‘Raadslid zijn is geen baan, het is hetzelfde als vrijwilliger of mantelzorger zijn,’ beweerde iemand van de week. Dat heb ik toch niet zo ervaren in mijn raadsperiode. Ik trad aan toen mijn jongste dochter en derde kind nog geen twee maanden oud was. Ik had een druk gezinsleven, een eigen bedrijf en was daarnaast vrijwilliger als eindredacteur van de Dorpspraet in Otterlo. Het raadswerk werd een baan ernaast. Vele avonden en dagen vergaderen, stukken lezen, moties en amendementen voorbereiden, met ambtenaren en kiezers overleggen en op vrijdagmiddag een dikke stapel papier die je in het weekend geacht werd door te nemen. Een aanslag op het gezinsleven en ook op ons bedrijf waar mijn vele afwezigheid zich in mindere resultaten uitdrukte.
Het is daarom niet zo gek dat steeds minder mensen raadslid willen worden. Bij de laatste gemeenteraadsverkiezingen hadden veel politieke partijen grote moeite om kandidaten te vinden. Raadslid zijn is als je het goed wilt doen dan ook gewoon keihard werken. Dat blijkt ook uit een in 2017 gehouden enquête onder 104 griffiers die gemeenteraadsleden ondersteunen: ‘Bleke gezichten. Vergadermoeheid. Stress. Raadsleden overal in Nederland komen tijd tekort om hun werk te doen.’ Het NRC kopte: ’Raadsleden gaan bijna ten onder aan hun functie, die ze in deeltijd doen,’
Logisch dus dat je het raadslidmaatschap aantrekkelijker wil maken. Bijvoorbeeld door de financiële voorwaarden te verbeteren. Dat is precies wat de Edese gemeenteraad deze week deed. Zij besloot om raadsleden de financiële mogelijkheid te geven voorzieningen te treffen voor pensioen, overlijden of arbeidsongeschiktheid.
Het eerste wat je bij zo’n besluit zou kunnen denken is: ‘Hebben zij dan nog niet zo’n voorziening, wat is dat voor malligheid?’ In plaats daarvan zie je beweringen als ‘Raadsleden besluiten over hun eigen dertiende maand.’ Met dat laatste wordt, waarschijnlijk onbedoeld, het belang aangegeven van de gemeenteraad. Zij is het hoofd der gemeente en heeft het budgetrecht. Er wordt geen cent uitgegeven zonder toestemming van de gemeenteraad. Dat hebben we nu eenmaal zo afgesproken in Nederland. De gemeenteraad gaat dus ook over de eigen vergoeding. Een lastige positie maar mits je politici niet als louter zakkenvullers beschouwt, mag je ervan uitgaan dat zo’n besluit niet zomaar genomen wordt.

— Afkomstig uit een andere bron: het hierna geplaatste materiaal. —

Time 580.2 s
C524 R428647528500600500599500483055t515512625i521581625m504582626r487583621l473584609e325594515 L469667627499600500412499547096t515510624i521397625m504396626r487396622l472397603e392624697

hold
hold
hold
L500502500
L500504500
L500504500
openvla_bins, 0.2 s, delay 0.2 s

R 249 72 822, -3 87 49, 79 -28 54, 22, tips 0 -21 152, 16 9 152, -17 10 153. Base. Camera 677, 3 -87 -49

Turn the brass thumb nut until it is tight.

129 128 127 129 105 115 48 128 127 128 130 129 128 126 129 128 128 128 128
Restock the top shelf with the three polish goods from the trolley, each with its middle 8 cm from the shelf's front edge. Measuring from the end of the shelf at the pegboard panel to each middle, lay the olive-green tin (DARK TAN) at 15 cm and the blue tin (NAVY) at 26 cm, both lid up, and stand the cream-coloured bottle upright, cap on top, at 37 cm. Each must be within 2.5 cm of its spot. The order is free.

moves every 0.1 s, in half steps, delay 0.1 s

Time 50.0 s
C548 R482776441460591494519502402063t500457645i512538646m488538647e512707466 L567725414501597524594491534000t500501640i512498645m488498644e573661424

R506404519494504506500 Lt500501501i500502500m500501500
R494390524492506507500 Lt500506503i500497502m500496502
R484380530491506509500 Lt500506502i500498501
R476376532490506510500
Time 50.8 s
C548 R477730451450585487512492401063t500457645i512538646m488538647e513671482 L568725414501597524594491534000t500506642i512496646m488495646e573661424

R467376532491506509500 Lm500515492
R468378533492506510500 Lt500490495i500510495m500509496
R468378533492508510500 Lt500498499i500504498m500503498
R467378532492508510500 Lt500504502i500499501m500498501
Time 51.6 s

De raadsfunctie is met de toegenomen verantwoordelijkheden van de gemeente ook in belang toegenomen. Gemeenten zijn sinds 2015 verantwoordelijk voor jeugdzorg, werk en inkomen en zorg aan langdurig zieken en ouderen. Dat betekent dus een nog grotere verantwoordelijkheid voor raadsleden. Zij moeten daarom meer dan ooit in staat zijn het beleid van de uitvoerende macht te controleren en zo nodig bij te sturen. Dat is een essentiële voorwaarde van een goed functionerende democratie.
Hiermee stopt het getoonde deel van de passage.